Магнетические глаза фюрера были плотно зажмурены, и это немного огорчало. Капитану хотелось увидеть всю палитру чувств в этом синем безбрежном море.
- От-крой гла-за, - приказал офицер, толкаясь глубже на каждом слоге. Адольфик, показывая выучку, распахнул блестящие глаза и уставился на офицера, тщетно пытаясь скрыть творящийся в душе раздрай. Синие омуты горели обидой, болью, страхом и глубоко запрятанной ненавистью. Он больше не извивался, не пытался вырваться, не торговался, лишь послушно смотрел, силясь не сжимать зубов, чтобы не укусить руку, которая его кормила.
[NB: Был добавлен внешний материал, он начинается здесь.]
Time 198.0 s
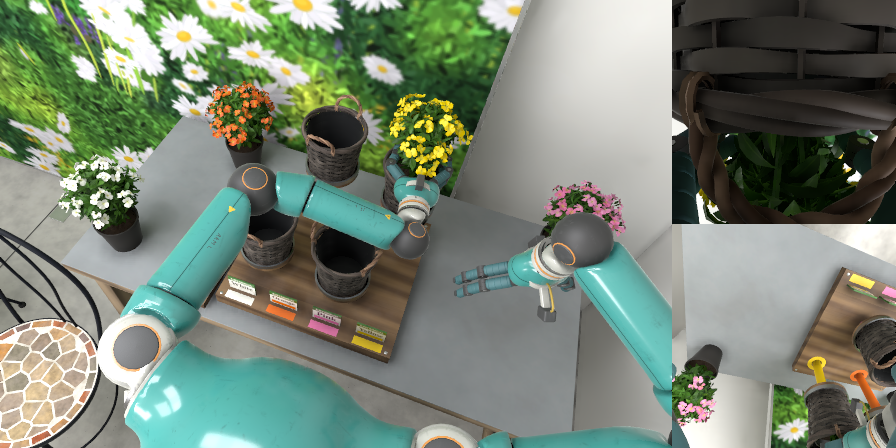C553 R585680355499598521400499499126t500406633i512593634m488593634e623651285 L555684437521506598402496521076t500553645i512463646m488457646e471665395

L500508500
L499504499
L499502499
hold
Таким он был ещё прекраснее. Покорный. Старающийся. Превозмогающий себя несмотря ни на что. Капитан утонул в этой покорности, поплыл, вытаскивая руки из мягкого рта. Он ухватился за бёдра бывшего фюрера и в последних бешенных рывках с рычанием излился в подставленное тело, зажмуриваясь от глубокого, низменного удовольствия.
Отойдя от оргазма, он вышел из пленника, обтёрся о его бёдра и оправил запачканную одежду. Тем временем, Адольфика начало накрывать откатом. Крупная дрожь волнами проходила по голому телу, губы задрожали, из глаз покатились слёзы, предвещающие скорую истерику.
- Ну-ну, не переживай. Ты всё сделал правильно. Это не всегда будет так. Мы с тобой проживём ещё очень разные эмоции. Пока ты так сладко слушаешься, не произойдёт ничего действительно ужасного. А это… это заживёт. Ну всё, тихо. Тихо…
Бормоча успокаивающие слова, капитан даже не задумывался о том, правду он говорит или ложь. Слова не имели значения, только тон и успокаивающие поглаживания. Капитан медленно отстегнул Адольфа от койки, уселся на неё, свесив ноги с обеих сторон, и притянул пленника к себе. Он привлёк его голову к своей груди, позволяя фюреру свернуться калачиком и прижаться к нему, ища утешения и защиты. Это было правильно. Только хозяин может наказать и защитить свою игрушку. Только у него игрушка должна искать утешения. Пусть хорошо запомнит это чувство.
Это был тяжёлый день, но урок надо было завершить достойно. И капитан ещё долго сидел, убаюкивая пленника, дожидаясь, пока беззвучные рыдания, сотрясающие его тело, не пройдут, оставляя после себя только мерное глубокое сопение и судорожную хватку рук, боящихся, что хозяин в любой момент может уйти. Или продолжить.